An ambitious new project is attempting to replicate every single study published in 2008 in three leading academic psychology journals. It’s called the Reproducibility Project.
As the name suggests, the aim is to explore just how reproducible the results of psychological experiments are, and the current issue of Perspectives in Psychological Science is dedicated to it. It’s a laudable goal, but why is it necessary? Surely statistical analysis of experimental data should tell us whether we’re likely to see the same result again.
What statistics don’t tell us
There’s a widespread misconception that the statistical analysis typically reported in scientific journals address replication. In particular, many people, including researchers themselves, believe the “statistical significance” of a result speaks directly to the reproducibility of the experimental effect. It does not.
Readers of scientific papers may be familiar with the term “statistical significance”. It’s often expressed as p<.05 after a result, or as an asterisk in a table or figure referring to “significance at the 5% level”. In psychology, statistical significance tests are used to support primary outcomes in 97% of empirical articles.
The most common misinterpretation is that p<.05 means there’s a less than 5% probability that the experimental effect is due to chance. (Read this bit carefully — the preceding sentence described a misconception.) From this “due to chance” misconception, we quickly arrive at the false conclusion that the effect is very probably real and that it will replicate.
In fact, a p value is a conditional probability: the probability of observing a particular experimental result, or one more extreme, given that it doesn’t actually exist in the world. The reason that statement doesn’t equate to “due to chance”, “reproducible” or “real” is that it only describes one type of error – the error of finding something that isn’t really there. It doesn’t say anything about the chance of missing what is there, or even indicate how hard we looked!
Statistical significance depends on the size of effect (that is, how much difference the drug or therapy made), the variability in the sample (that’s how much people vary in their reactions to the drug or therapy), as well as other design features of the experiment, including sample size.
In psychology, small sample sizes, modest treatment effects and considerable individual differences (high amounts of variability) work together to create low statistical power in many experiments.
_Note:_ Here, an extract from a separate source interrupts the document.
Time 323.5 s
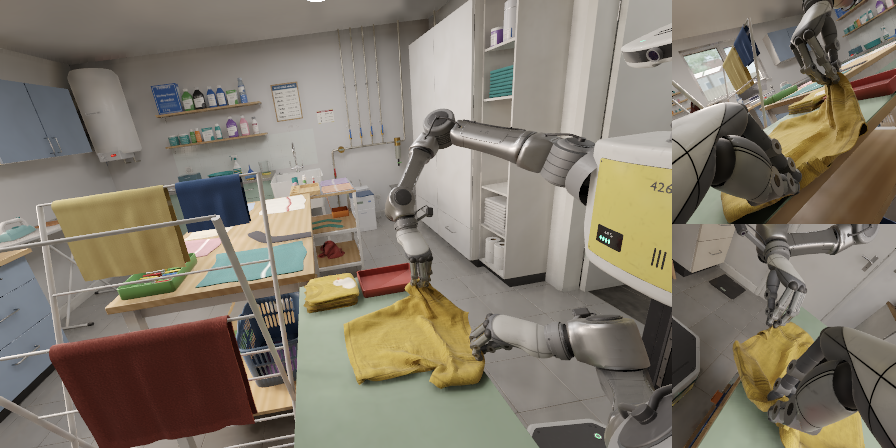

Statistical power tells us how likely it is that a given experiment will detect an effect of a certain magnitude as “statistically significant”, if the effect really exists in the world.
Calculations of the average statistical power of published psychology experiments hovers at around 50%. This means that conducting an average psychology experiment is roughly equivalent to flipping a coin, in terms of whether you get a statistically significant result or not.
Many statistically non-significant results are therefore not good evidence of “no effect”, and many statistically significant results that get published are false positives, as we explain below.
Publication bias and false positives
An average statistical power of 50%, combined with journals’ biases towards only publishing statistically significant results produces a skewed literature, one that potentially only tells half the story – the statistically significant half. We simply don’t hear about the studies that failed to reach the significance threshold, even though there may be more of them. Those studies stay locked in file drawers.
Publication bias pushes the number of false positives in the literature far beyond the 5% rate we expect from tests that report p<.05. False positive results detect statistically significant effects when there are no real effects there, like a pregnancy test that reports you are pregnant when you are not.
Add to the mix external pressure to publish — from funding agencies or drug companies – and flexible research designs allowing researchers to stop collecting data when they cross the statistical significance threshold (rather than a predetermining a sample size and sticking to it), and the false positive rate grows even higher.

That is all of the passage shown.